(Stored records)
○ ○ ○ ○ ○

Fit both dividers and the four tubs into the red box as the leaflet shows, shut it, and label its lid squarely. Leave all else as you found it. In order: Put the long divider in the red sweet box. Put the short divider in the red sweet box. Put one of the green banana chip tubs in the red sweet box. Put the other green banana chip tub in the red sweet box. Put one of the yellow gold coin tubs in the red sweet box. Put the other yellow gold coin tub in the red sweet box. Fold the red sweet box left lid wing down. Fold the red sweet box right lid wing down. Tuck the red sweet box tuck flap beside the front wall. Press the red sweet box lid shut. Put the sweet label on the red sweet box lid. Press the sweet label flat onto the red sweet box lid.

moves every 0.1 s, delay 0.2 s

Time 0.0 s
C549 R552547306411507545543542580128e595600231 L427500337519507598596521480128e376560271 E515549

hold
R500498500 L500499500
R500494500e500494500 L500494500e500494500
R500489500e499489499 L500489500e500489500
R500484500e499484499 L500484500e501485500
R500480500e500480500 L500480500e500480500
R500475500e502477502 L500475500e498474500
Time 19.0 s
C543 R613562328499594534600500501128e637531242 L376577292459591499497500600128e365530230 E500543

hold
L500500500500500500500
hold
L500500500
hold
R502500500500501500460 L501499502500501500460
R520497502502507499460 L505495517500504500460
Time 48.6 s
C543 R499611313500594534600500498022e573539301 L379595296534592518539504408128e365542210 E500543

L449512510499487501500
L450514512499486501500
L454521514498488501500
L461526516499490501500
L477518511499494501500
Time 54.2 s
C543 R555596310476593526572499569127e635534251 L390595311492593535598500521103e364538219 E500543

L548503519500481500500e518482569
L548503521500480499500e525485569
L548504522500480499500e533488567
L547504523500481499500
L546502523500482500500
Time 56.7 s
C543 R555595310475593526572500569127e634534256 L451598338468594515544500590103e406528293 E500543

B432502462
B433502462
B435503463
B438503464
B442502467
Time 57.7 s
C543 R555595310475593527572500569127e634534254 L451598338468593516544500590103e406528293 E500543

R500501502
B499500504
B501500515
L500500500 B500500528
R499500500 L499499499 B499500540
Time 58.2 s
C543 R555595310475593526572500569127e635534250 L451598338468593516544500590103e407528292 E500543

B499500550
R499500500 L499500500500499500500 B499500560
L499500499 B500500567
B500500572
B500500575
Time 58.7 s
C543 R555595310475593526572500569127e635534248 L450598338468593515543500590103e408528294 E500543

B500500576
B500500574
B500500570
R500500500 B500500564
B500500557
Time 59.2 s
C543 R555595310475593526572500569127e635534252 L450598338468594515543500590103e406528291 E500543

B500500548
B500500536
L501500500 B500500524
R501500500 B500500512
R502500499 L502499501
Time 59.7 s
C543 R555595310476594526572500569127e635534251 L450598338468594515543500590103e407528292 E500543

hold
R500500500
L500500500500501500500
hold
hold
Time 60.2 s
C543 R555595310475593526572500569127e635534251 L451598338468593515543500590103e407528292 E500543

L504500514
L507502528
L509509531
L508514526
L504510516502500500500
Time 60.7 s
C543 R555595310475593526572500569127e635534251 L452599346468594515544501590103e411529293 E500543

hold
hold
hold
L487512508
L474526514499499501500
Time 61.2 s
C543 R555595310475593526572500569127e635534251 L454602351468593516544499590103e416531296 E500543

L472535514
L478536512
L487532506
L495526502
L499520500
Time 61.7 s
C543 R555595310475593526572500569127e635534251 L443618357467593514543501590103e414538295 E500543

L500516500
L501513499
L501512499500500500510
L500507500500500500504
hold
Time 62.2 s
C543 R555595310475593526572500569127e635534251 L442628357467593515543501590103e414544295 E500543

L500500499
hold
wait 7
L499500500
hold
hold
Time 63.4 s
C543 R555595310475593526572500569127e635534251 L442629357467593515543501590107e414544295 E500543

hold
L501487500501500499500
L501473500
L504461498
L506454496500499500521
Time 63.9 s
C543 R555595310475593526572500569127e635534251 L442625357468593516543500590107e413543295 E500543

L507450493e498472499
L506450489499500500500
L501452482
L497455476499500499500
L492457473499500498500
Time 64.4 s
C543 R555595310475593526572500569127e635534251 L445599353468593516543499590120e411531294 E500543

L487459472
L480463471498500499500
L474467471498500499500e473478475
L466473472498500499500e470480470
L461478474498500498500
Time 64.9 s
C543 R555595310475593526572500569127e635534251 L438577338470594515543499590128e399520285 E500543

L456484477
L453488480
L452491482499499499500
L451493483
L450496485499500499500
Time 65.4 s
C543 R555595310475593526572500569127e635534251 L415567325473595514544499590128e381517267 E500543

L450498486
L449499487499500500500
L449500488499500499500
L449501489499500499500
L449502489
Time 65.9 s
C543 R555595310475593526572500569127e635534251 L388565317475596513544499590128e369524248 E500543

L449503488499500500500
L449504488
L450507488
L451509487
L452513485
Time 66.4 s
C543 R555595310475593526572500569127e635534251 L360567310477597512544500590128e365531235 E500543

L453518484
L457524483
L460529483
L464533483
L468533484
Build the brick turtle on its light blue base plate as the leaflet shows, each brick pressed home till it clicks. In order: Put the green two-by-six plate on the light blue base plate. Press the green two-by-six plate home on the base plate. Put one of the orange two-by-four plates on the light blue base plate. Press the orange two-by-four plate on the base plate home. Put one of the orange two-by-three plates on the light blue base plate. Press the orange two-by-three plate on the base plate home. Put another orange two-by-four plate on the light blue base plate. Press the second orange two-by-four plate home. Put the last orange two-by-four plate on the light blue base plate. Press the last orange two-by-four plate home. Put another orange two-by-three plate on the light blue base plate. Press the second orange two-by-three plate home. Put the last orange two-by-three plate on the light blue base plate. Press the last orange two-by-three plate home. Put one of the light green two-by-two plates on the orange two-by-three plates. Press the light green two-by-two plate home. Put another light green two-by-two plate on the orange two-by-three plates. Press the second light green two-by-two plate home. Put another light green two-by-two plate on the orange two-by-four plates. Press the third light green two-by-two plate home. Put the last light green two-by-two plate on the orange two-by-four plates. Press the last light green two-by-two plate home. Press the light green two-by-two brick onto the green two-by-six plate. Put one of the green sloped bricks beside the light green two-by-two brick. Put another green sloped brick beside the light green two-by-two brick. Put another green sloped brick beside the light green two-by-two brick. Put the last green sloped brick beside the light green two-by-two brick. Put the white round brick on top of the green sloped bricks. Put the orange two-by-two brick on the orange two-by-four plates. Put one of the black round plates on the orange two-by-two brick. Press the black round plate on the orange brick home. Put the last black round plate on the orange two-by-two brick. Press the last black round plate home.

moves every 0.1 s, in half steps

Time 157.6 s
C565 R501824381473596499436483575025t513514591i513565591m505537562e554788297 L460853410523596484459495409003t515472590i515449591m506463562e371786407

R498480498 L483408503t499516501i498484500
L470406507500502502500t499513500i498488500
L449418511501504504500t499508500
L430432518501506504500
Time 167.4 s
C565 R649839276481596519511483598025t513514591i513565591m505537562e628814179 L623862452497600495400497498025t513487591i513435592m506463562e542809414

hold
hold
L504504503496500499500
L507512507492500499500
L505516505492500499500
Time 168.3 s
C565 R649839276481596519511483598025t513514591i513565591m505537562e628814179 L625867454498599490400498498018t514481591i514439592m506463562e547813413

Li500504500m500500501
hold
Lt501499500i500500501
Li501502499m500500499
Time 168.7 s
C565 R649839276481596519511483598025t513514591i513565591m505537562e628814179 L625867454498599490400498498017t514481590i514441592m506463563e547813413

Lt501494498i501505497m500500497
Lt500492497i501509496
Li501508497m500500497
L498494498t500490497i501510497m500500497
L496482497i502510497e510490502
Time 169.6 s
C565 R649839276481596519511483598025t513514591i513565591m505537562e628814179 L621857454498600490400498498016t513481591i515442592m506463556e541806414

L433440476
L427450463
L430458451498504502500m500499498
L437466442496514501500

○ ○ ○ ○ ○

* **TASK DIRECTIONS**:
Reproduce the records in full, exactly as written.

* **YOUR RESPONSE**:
Fit both dividers and the four tubs into the red box as the leaflet shows, shut it, and label its lid squarely. Leave all else as you found it. In order: Put the long divider in the red sweet box. Put the short divider in the red sweet box. Put one of the green banana chip tubs in the red sweet box. Put the other green banana chip tub in the red sweet box. Put one of the yellow gold coin tubs in the red sweet box. Put the other yellow gold coin tub in the red sweet box. Fold the red sweet box left lid wing down. Fold the red sweet box right lid wing down. Tuck the red sweet box tuck flap beside the front wall. Press the red sweet box lid shut. Put the sweet label on the red sweet box lid. Press the sweet label flat onto the red sweet box lid.

moves every 0.1 s, delay 0.2 s

Time 0.0 s
C549 R552547306411507545543542580128e595600231 L427500337519507598596521480128e376560271 E515549

hold
R500498500 L500499500
R500494500e500494500 L500494500e500494500
R500489500e499489499 L500489500e500489500
R500484500e499484499 L500484500e501485500
R500480500e500480500 L500480500e500480500
R500475500e502477502 L500475500e498474500
Time 19.0 s
C543 R613562328499594534600500501128e637531242 L376577292459591499497500600128e365530230 E500543

hold
L500500500500500500500
hold
L500500500
hold
R502500500500501500460 L501499502500501500460
R520497502502507499460 L505495517500504500460
Time 48.6 s
C543 R499611313500594534600500498022e573539301 L379595296534592518539504408128e365542210 E500543

L449512510499487501500
L450514512499486501500
L454521514498488501500
L461526516499490501500
L477518511499494501500
Time 54.2 s
C543 R555596310476593526572499569127e635534251 L390595311492593535598500521103e364538219 E500543

L548503519500481500500e518482569
L548503521500480499500e525485569
L548504522500480499500e533488567
L547504523500481499500
L546502523500482500500
Time 56.7 s
C543 R555595310475593526572500569127e634534256 L451598338468594515544500590103e406528293 E500543

B432502462
B433502462
B435503463
B438503464
B442502467
Time 57.7 s
C543 R555595310475593527572500569127e634534254 L451598338468593516544500590103e406528293 E500543

R500501502
B499500504
B501500515
L500500500 B500500528
R499500500 L499499499 B499500540
Time 58.2 s
C543 R555595310475593526572500569127e635534250 L451598338468593516544500590103e407528292 E500543

B499500550
R499500500 L499500500500499500500 B499500560
L499500499 B500500567
B500500572
B500500575
Time 58.7 s
C543 R555595310475593526572500569127e635534248 L450598338468593515543500590103e408528294 E500543

B500500576
B500500574
B500500570
R500500500 B500500564
B500500557
Time 59.2 s
C543 R555595310475593526572500569127e635534252 L450598338468594515543500590103e406528291 E500543

B500500548
B500500536
L501500500 B500500524
R501500500 B500500512
R502500499 L502499501
Time 59.7 s
C543 R555595310476594526572500569127e635534251 L450598338468594515543500590103e407528292 E500543

hold
R500500500
L500500500500501500500
hold
hold
Time 60.2 s
C543 R555595310475593526572500569127e635534251 L451598338468593515543500590103e407528292 E500543

L504500514
L507502528
L509509531
L508514526
L504510516502500500500
Time 60.7 s
C543 R555595310475593526572500569127e635534251 L452599346468594515544501590103e411529293 E500543

hold
hold
hold
L487512508
L474526514499499501500
Time 61.2 s
C543 R555595310475593526572500569127e635534251 L454602351468593516544499590103e416531296 E500543

L472535514
L478536512
L487532506
L495526502
L499520500
Time 61.7 s
C543 R555595310475593526572500569127e635534251 L443618357467593514543501590103e414538295 E500543

L500516500
L501513499
L501512499500500500510
L500507500500500500504
hold
Time 62.2 s
C543 R555595310475593526572500569127e635534251 L442628357467593515543501590103e414544295 E500543

L500500499
hold
wait 7
L499500500
hold
hold
Time 63.4 s
C543 R555595310475593526572500569127e635534251 L442629357467593515543501590107e414544295 E500543

hold
L501487500501500499500
L501473500
L504461498
L506454496500499500521
Time 63.9 s
C543 R555595310475593526572500569127e635534251 L442625357468593516543500590107e413543295 E500543

L507450493e498472499
L506450489499500500500
L501452482
L497455476499500499500
L492457473499500498500
Time 64.4 s
C543 R555595310475593526572500569127e635534251 L445599353468593516543499590120e411531294 E500543

L487459472
L480463471498500499500
L474467471498500499500e473478475
L466473472498500499500e470480470
L461478474498500498500
Time 64.9 s
C543 R555595310475593526572500569127e635534251 L438577338470594515543499590128e399520285 E500543

L456484477
L453488480
L452491482499499499500
L451493483
L450496485499500499500
Time 65.4 s
C543 R555595310475593526572500569127e635534251 L415567325473595514544499590128e381517267 E500543

L450498486
L449499487499500500500
L449500488499500499500
L449501489499500499500
L449502489
Time 65.9 s
C543 R555595310475593526572500569127e635534251 L388565317475596513544499590128e369524248 E500543

L449503488499500500500
L449504488
L450507488
L451509487
L452513485
Time 66.4 s
C543 R555595310475593526572500569127e635534251 L360567310477597512544500590128e365531235 E500543

L453518484
L457524483
L460529483
L464533483
L468533484
Build the brick turtle on its light blue base plate as the leaflet shows, each brick pressed home till it clicks. In order: Put the green two-by-six plate on the light blue base plate. Press the green two-by-six plate home on the base plate. Put one of the orange two-by-four plates on the light blue base plate. Press the orange two-by-four plate on the base plate home. Put one of the orange two-by-three plates on the light blue base plate. Press the orange two-by-three plate on the base plate home. Put another orange two-by-four plate on the light blue base plate. Press the second orange two-by-four plate home. Put the last orange two-by-four plate on the light blue base plate. Press the last orange two-by-four plate home. Put another orange two-by-three plate on the light blue base plate. Press the second orange two-by-three plate home. Put the last orange two-by-three plate on the light blue base plate. Press the last orange two-by-three plate home. Put one of the light green two-by-two plates on the orange two-by-three plates. Press the light green two-by-two plate home. Put another light green two-by-two plate on the orange two-by-three plates. Press the second light green two-by-two plate home. Put another light green two-by-two plate on the orange two-by-four plates. Press the third light green two-by-two plate home. Put the last light green two-by-two plate on the orange two-by-four plates. Press the last light green two-by-two plate home. Press the light green two-by-two brick onto the green two-by-six plate. Put one of the green sloped bricks beside the light green two-by-two brick. Put another green sloped brick beside the light green two-by-two brick. Put another green sloped brick beside the light green two-by-two brick. Put the last green sloped brick beside the light green two-by-two brick. Put the white round brick on top of the green sloped bricks. Put the orange two-by-two brick on the orange two-by-four plates. Put one of the black round plates on the orange two-by-two brick. Press the black round plate on the orange brick home. Put the last black round plate on the orange two-by-two brick. Press the last black round plate home.

moves every 0.1 s, in half steps

Time 157.6 s
C565 R501824381473596499436483575025t513514591i513565591m505537562e554788297 L460853410523596484459495409003t515472590i515449591m506463562e371786407

R498480498 L483408503t499516501i498484500
L470406507500502502500t499513500i498488500
L449418511501504504500t499508500
L430432518501506504500
Time 167.4 s
C565 R649839276481596519511483598025t513514591i513565591m505537562e628814179 L623862452497600495400497498025t513487591i513435592m506463562e542809414

hold
hold
L504504503496500499500
L507512507492500499500
L505516505492500499500
Time 168.3 s
C565 R649839276481596519511483598025t513514591i513565591m505537562e628814179 L625867454498599490400498498018t514481591i514439592m506463562e547813413

Li500504500m500500501
hold
Lt501499500i500500501
Li501502499m500500499
Time 168.7 s
C565 R649839276481596519511483598025t513514591i513565591m505537562e628814179 L625867454498599490400498498017t514481590i514441592m506463563e547813413

Lt501494498i501505497m500500497
Lt500492497i501509496
Li501508497m500500497
L498494498t500490497i501510497m500500497
L496482497i502510497e510490502
Time 169.6 s
C565 R649839276481596519511483598025t513514591i513565591m505537562e628814179 L621857454498600490400498498016t513481591i515442592m506463556e541806414

L433440476
L427450463
L430458451498504502500m500499498
L437466442496514501500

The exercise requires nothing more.